Nonetheless, it’s all still hypothetical, and it could really be problematic for humans. But for every proclamation of AI apocalypse, there’s also the good and beneficial, like more vacations for employees. Bill Gates says that companies can treat AI as simply having better software that can help with their workload, and help fulfill tasks when a human isn’t present. An AI future can also look more like a kitchen with specific apps to help with each task related to food preparation, rather than a Terminator situation. And a specialized toaster.
Still Very Much a Human of Tug of War
In the theoretical world, technologists and scientists foresee a future that’s so reliant on AI that humans become incapable of tackling problems themselves. In reality, they didn’t even have to theorize about that situation because it’s already happening. There are apps available now that help people deal with their mental woes, offering counseling and behavioral analysis whenever one needs it.
But are AIs are now holding the hands of their creators and leading them to a robot-centric future? Far from it, very far from it. Elon Musk got it right that there are agencies that could be defining how AIs develop, but they’re more human agencies (like principles and society) rather than governments and private companies.
The differences between Google Assistant and Alisa, a Russian-speaking counterpart developed by Russian search engine company Yandex, encapsulates the still-human-defined field of AI. A Twitter post went viral last Oct 2017 that shows how an app developed in the west is different in values to an app developed in the east. Google warmly answered the query of “I feel sad” with “I wish I had arms so I could give you a hug. Alisa responded with, “No one said that life is about fun.” And it’s not quantifiable metrics gathered by a self-learning machine that defined each AI’s response, it’s the societal values of its developers. Google’s is emotional capitalism (hugging will take away the negativity), defined by sociologist Eva Illouz, and Yandex’s is emotional socialism (life is hard, deal with it), defined by sociologist Julia Lerner. One is unmistakably a western, even American, way of thinking; and the other characterizes how an actual Russian person would deal with sadness.

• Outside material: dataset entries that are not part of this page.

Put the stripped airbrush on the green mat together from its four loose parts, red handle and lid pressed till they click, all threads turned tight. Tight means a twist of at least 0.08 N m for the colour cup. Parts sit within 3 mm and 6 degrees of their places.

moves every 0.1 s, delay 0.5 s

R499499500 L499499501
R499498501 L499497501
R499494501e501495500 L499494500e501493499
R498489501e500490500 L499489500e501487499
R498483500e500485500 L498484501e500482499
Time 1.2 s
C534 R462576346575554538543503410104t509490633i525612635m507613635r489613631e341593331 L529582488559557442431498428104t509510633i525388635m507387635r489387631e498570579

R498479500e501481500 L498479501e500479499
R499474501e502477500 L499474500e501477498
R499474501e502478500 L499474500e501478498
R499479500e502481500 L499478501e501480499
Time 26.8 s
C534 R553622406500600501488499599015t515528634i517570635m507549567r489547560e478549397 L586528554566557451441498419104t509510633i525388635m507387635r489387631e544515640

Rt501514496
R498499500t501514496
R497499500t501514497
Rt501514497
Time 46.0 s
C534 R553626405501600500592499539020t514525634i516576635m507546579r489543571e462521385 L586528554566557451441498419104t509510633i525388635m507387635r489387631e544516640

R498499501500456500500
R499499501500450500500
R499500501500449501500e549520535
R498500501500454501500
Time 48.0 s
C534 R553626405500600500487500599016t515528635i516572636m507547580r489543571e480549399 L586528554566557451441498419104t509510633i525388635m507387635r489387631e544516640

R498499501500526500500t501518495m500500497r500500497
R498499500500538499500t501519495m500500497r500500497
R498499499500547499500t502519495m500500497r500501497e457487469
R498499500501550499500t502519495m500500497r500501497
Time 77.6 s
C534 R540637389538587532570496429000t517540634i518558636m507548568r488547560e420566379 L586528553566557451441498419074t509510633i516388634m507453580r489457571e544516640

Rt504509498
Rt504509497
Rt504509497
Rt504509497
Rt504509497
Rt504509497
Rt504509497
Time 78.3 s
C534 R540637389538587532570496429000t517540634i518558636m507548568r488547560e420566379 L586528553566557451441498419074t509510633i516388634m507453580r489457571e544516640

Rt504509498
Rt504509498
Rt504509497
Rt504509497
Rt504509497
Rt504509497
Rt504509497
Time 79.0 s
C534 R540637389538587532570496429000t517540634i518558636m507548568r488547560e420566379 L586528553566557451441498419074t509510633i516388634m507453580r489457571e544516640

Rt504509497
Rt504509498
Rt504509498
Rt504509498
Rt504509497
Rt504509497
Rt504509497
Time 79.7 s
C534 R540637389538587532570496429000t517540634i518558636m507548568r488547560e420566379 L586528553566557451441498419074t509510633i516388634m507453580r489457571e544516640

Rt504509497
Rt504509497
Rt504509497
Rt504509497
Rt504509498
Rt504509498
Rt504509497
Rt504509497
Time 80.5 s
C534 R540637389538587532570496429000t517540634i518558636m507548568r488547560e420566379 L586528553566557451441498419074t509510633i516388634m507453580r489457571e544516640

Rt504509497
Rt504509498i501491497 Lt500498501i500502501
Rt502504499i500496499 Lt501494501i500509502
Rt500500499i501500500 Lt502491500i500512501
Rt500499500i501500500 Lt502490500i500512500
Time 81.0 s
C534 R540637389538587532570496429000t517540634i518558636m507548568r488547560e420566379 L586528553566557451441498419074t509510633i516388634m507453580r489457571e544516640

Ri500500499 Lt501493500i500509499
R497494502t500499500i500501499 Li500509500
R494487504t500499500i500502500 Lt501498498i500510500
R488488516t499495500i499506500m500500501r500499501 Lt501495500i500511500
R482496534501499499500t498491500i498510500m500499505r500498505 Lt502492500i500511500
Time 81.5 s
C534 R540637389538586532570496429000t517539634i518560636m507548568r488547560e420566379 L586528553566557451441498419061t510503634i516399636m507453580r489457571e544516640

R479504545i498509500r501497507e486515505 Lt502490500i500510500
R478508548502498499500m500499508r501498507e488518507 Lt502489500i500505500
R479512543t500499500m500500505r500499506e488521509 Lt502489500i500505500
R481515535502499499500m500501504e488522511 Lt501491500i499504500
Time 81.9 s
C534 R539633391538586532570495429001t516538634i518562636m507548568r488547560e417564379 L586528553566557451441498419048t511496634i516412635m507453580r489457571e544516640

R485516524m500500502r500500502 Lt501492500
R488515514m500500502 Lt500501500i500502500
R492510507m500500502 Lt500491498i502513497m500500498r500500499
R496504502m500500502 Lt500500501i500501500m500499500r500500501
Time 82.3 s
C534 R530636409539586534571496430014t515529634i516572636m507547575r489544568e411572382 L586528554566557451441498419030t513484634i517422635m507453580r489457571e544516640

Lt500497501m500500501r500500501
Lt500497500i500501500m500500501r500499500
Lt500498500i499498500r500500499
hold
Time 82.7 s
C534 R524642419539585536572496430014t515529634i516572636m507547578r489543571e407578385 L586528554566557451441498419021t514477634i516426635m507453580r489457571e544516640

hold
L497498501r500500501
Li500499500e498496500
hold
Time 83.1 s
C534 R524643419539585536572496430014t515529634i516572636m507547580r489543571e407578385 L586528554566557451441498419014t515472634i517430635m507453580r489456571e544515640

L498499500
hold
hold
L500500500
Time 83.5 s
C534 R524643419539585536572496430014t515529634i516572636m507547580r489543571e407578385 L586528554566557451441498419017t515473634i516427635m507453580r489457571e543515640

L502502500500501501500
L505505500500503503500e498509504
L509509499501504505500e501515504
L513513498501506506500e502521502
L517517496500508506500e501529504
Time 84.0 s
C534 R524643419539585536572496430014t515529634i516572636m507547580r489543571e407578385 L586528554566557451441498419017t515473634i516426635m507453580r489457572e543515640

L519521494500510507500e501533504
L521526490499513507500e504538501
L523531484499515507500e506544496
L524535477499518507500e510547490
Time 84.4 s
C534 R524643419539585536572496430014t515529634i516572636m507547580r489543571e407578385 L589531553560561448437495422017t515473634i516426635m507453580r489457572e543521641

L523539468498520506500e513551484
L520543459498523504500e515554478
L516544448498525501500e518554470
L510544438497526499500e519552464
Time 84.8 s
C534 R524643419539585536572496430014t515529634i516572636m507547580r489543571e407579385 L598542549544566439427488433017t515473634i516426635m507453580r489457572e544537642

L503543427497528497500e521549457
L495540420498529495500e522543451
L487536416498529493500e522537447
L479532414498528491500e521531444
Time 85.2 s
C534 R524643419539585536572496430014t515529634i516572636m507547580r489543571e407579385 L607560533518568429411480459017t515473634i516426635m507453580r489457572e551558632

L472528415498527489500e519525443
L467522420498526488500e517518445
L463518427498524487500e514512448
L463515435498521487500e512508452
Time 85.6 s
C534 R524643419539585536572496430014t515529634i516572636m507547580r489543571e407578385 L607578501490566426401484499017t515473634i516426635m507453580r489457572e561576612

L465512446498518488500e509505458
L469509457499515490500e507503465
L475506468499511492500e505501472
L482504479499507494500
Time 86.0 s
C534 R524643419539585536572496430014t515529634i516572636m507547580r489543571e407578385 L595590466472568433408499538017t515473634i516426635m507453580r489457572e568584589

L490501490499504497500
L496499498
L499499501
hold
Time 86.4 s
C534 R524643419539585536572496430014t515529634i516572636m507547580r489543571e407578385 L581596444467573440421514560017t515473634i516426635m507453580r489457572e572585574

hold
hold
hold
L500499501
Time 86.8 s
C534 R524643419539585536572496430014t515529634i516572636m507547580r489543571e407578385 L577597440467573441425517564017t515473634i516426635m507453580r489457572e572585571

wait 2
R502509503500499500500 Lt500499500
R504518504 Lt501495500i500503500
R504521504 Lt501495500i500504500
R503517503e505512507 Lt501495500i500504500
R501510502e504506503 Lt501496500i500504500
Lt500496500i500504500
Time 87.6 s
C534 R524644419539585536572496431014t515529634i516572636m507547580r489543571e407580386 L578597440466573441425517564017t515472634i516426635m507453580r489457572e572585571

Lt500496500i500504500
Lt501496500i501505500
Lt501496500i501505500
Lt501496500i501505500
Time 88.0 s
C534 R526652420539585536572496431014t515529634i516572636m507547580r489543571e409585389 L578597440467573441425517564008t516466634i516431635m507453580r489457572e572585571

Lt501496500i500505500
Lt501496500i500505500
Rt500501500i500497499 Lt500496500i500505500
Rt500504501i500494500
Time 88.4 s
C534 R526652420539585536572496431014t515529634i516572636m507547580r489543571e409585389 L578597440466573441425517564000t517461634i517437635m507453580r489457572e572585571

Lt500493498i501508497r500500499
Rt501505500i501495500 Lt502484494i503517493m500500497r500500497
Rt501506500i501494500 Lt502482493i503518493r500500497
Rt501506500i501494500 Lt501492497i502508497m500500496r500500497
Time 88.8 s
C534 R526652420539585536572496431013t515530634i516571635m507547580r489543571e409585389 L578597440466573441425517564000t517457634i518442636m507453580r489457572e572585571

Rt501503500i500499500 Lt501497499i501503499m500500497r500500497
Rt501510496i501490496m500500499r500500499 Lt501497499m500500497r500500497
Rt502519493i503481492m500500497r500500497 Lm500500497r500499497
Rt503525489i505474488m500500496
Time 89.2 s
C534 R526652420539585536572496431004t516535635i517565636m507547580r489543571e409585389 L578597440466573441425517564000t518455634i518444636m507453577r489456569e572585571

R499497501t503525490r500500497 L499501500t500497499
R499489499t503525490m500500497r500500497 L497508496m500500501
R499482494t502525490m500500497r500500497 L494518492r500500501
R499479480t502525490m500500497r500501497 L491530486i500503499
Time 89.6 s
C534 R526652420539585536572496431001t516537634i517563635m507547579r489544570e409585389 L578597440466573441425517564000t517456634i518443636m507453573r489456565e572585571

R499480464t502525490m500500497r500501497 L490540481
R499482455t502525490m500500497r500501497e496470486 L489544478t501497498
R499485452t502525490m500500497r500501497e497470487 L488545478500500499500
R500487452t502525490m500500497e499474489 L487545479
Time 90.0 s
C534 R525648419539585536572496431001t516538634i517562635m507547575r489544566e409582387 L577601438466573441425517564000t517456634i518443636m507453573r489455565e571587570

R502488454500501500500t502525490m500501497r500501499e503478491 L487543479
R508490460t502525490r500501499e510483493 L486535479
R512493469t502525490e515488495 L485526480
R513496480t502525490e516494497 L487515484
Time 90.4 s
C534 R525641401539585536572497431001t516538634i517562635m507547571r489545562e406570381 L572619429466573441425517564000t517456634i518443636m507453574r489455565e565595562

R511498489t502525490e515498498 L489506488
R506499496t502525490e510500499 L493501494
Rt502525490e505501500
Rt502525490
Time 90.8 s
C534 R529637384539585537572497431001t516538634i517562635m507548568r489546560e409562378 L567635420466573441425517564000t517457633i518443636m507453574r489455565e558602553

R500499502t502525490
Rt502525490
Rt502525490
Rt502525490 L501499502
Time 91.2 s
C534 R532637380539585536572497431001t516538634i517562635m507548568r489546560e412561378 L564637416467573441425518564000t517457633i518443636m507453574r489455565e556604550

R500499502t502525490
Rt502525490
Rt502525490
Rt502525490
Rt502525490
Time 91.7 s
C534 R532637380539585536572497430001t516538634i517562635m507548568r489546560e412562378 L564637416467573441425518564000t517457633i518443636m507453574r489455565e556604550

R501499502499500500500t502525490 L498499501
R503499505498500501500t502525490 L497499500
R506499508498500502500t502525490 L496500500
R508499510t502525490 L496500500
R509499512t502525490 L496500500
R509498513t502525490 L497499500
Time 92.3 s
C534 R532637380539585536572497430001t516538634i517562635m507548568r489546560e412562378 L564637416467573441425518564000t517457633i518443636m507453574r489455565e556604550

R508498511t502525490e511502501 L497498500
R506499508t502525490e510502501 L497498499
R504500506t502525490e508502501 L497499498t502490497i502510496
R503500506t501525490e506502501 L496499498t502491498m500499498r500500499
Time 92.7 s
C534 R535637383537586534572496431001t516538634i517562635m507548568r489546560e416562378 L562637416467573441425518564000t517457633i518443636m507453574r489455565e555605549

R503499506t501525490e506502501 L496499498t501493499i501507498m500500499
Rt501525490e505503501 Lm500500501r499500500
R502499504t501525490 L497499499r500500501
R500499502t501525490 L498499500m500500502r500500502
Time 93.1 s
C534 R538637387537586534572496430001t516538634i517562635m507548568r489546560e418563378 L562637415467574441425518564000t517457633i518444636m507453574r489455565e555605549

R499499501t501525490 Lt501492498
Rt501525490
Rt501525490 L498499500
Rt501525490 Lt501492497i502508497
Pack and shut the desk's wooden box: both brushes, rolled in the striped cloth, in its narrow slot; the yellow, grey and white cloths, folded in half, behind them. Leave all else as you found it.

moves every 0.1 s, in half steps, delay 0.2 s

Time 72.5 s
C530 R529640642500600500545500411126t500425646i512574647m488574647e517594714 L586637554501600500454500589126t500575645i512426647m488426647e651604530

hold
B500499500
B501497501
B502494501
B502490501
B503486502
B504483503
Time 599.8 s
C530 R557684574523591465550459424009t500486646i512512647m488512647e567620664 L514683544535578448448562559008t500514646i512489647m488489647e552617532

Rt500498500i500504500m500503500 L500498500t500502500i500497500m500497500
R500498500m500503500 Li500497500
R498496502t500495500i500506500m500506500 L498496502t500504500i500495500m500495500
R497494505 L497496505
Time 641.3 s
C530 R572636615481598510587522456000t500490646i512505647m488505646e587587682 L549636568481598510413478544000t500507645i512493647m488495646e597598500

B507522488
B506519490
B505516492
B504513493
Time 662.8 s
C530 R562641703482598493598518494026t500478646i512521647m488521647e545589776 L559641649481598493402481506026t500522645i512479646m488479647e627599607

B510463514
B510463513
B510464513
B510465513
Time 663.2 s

Lest We Forget, It’s Still Early Days
With Amazon releasing a host of products that promote interconnectivity in one’s home (through the Internet of Things) and the use of AI, many can experience the practicality of a presence in a household that can do things like play a TV show, heat food, and lock the doors with a command. This is a home people only saw in movies. The future really is now.
But even then, AI is young. Machine learning is, for all intents and purposes, step one. It could be that doomsayers may not have heard of deep learning, or artificial intelligence augmentation. These fields are about helping machines be more helpful to humans, not just helping machines learn themselves. By developing neural networks that assist in creativity and foster generation of new ideas, AIs won’t be deduced to a tool. It could possibly expand how humans think, the best outcome in a world where AI is still at its infancy.
Then there are the simple goals, such as having a better translation tool. The constant flux of information doesn’t have to lead to a world where apps and AI predetermine the movement and action of people, it could all just mean having more useful tools at our disposal.